Bruxelles, 15/06/2015 (Agence Europe) - Le Conseil Télécoms a fait le point, vendredi 12 juin, sur les travaux relatifs à la proposition de directive visant à faciliter l'accès des sites web du secteur public.
Cette directive veut introduire un cahier des charges harmonisé de manière à ce que les services administratifs soient plus largement accessibles, y compris aux personnes handicapées, et à coûts réduits.
« La Présidence lettone a poursuivi l'examen de cette proposition. Les États membres soutiennent les objectifs », a souligné le ministre letton des Transports, Anrijs Matiss, en précisant qu'au sein du groupe de travail du Conseil de l'UE les discussions avaient surtout porté sur le champ d'application. « On veut un système sans entraves, accessible », a souligné le commissaire responsable de l'Économie numérique, Günther Oettinger. Il a espéré une position du Conseil « le plus rapidement possible pour conclure les négociations avec le Parlement européen le plus vite possible ».

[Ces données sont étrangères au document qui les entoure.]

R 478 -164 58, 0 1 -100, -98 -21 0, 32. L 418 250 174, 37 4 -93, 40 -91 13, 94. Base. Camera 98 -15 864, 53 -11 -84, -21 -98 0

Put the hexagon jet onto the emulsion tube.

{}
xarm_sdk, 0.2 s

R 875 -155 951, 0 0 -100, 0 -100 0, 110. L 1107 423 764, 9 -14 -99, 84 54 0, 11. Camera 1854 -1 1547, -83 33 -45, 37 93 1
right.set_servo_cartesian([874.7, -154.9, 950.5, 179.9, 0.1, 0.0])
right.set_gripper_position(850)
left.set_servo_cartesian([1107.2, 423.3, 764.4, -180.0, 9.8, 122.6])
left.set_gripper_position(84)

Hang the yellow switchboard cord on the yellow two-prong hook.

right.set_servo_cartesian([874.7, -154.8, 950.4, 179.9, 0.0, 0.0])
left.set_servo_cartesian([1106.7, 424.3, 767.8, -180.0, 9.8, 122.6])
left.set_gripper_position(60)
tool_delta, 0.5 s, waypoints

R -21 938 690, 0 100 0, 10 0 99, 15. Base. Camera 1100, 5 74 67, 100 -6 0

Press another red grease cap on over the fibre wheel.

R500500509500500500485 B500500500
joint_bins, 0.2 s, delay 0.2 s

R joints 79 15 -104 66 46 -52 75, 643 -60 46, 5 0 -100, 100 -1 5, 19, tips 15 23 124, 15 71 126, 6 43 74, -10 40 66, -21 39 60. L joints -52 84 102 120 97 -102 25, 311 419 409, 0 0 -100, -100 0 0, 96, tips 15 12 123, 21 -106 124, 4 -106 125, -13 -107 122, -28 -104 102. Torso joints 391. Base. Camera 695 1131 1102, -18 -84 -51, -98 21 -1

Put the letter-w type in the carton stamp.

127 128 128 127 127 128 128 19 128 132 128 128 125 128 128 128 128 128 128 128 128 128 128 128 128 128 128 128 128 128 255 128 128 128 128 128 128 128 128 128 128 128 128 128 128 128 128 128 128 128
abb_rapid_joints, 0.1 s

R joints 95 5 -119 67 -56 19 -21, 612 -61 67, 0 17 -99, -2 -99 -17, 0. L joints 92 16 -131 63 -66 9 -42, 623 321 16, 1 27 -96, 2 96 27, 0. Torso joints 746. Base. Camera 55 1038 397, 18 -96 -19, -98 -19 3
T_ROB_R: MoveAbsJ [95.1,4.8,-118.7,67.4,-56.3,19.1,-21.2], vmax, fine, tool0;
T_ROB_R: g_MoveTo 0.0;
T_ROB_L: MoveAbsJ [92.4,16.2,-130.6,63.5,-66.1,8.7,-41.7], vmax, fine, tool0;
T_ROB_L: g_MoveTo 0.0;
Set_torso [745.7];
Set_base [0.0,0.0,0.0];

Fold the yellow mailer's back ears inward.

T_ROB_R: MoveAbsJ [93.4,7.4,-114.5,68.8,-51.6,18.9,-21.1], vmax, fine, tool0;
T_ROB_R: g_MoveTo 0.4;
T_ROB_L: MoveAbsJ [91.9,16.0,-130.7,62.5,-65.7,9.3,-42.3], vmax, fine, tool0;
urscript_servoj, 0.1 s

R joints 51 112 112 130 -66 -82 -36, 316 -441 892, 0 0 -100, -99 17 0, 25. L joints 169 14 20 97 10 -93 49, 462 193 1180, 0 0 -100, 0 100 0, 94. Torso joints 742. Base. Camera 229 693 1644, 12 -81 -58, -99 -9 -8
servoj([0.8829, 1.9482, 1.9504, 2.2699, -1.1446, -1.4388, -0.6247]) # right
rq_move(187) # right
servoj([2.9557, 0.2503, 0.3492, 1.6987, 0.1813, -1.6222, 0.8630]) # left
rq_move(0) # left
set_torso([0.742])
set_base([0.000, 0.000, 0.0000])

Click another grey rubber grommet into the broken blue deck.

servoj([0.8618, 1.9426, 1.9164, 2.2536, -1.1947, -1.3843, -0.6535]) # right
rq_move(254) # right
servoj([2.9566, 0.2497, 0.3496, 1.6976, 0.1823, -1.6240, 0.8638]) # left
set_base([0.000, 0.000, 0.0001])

D'après le projet, des critères d'accessibilité harmonisés deviendraient contraignants pour certains types de sites web d'organismes du secteur public. Les États membres seraient libres d'appliquer les exigences à d'autres types de sites web du secteur public non couverts par la directive. Sur ce dossier, des discussions supplémentaires seront nécessaires pour aboutir à une position commune du Conseil.
À ce stade, de nombreuses préoccupations soulevées par les présidences précédentes du Conseil restent d'actualité. Ces difficultés concernent: 1) le champ d'application ; 2) l'utilisation des normes ; 3) la base juridique ; 4) les coûts et avantages de la mise en oeuvre de la proposition.

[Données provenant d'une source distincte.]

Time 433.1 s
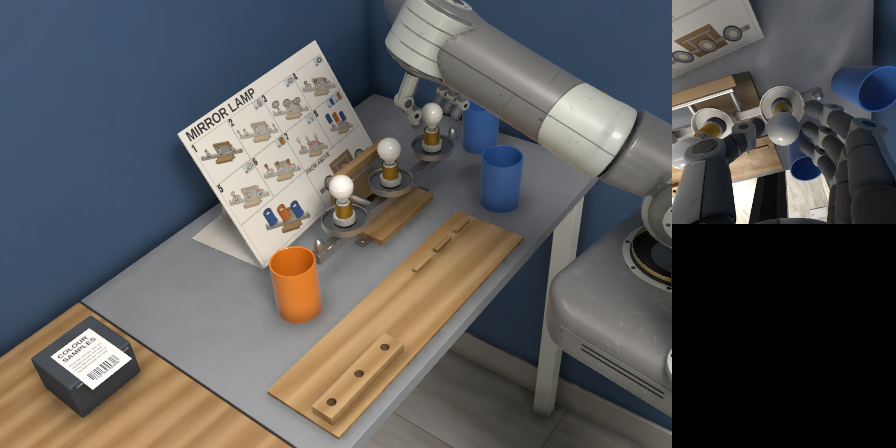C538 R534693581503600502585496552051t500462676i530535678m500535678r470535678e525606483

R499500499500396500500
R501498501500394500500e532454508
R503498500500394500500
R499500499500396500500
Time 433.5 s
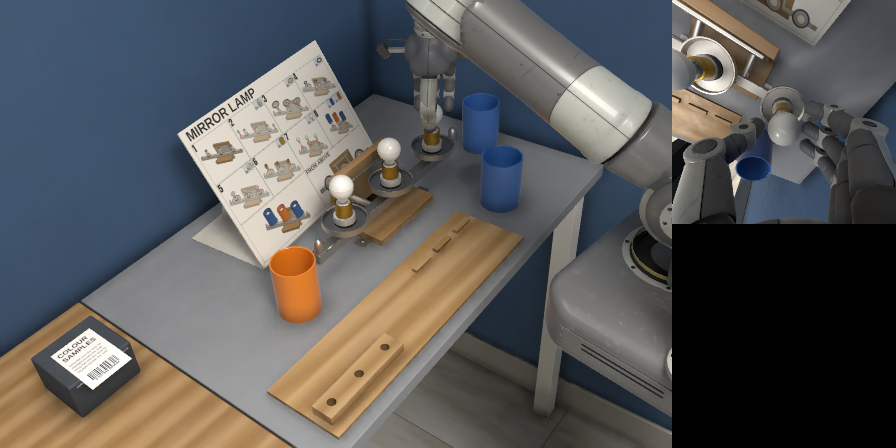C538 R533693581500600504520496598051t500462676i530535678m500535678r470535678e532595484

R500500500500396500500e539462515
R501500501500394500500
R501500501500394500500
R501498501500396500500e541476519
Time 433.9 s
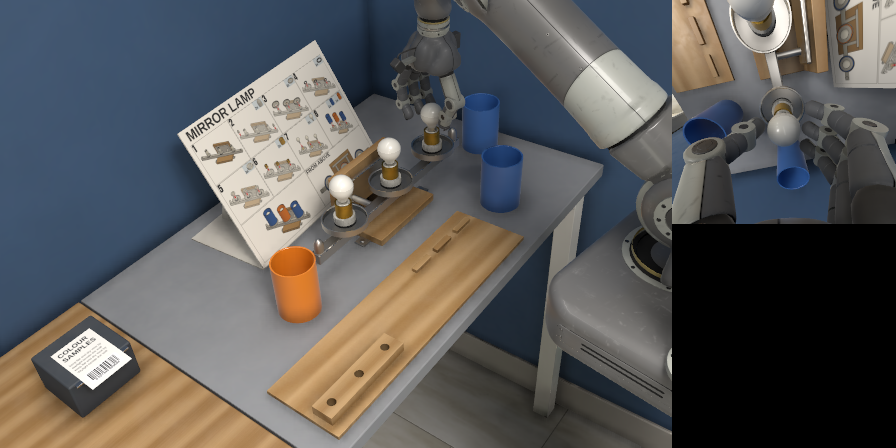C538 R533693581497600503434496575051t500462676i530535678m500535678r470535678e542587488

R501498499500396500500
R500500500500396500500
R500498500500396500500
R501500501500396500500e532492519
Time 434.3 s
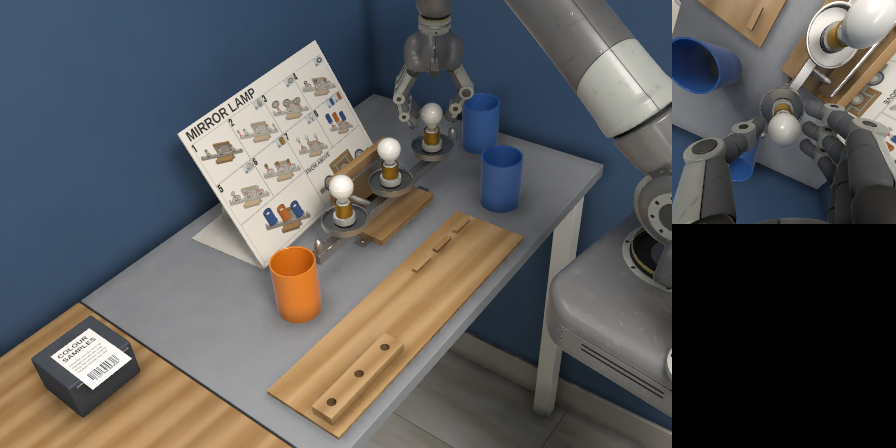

La Présidence lettone a fait des propositions sur ces points afin de dégager un compromis. Sur le champ d'application, elle propose notamment d'exclure certains types de contenu, mais ces exclusions doivent être définies de manière plus précise afin de garantir la sécurité juridique nécessaire quant aux types de contenus qui sont couverts et ceux qui ne le sont pas, estime le Conseil. (Isabelle Lamberty)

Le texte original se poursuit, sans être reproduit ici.